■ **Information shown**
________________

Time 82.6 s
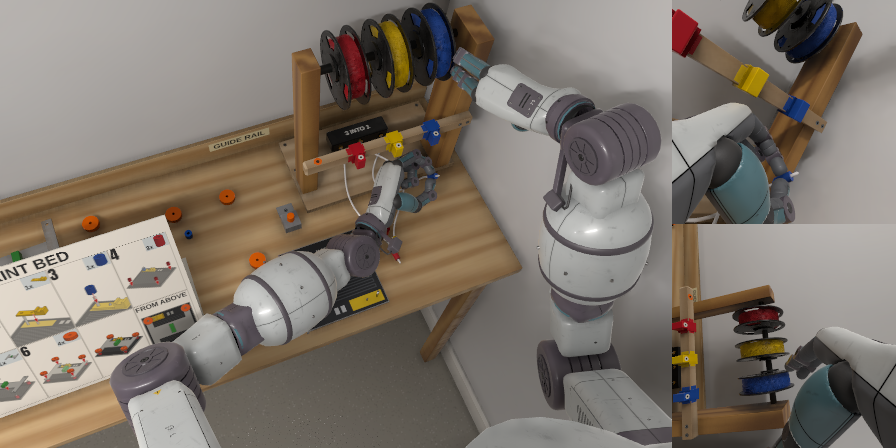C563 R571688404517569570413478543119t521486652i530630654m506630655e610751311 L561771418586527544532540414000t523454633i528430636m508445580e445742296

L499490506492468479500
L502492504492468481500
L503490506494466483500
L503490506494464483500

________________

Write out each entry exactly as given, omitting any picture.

Time 82.6 s
C563 R571688404517569570413478543119t521486652i530630654m506630655e610751311 L561771418586527544532540414000t523454633i528430636m508445580e445742296

L499490506492468479500
L502492504492468481500
L503490506494466483500
L503490506494464483500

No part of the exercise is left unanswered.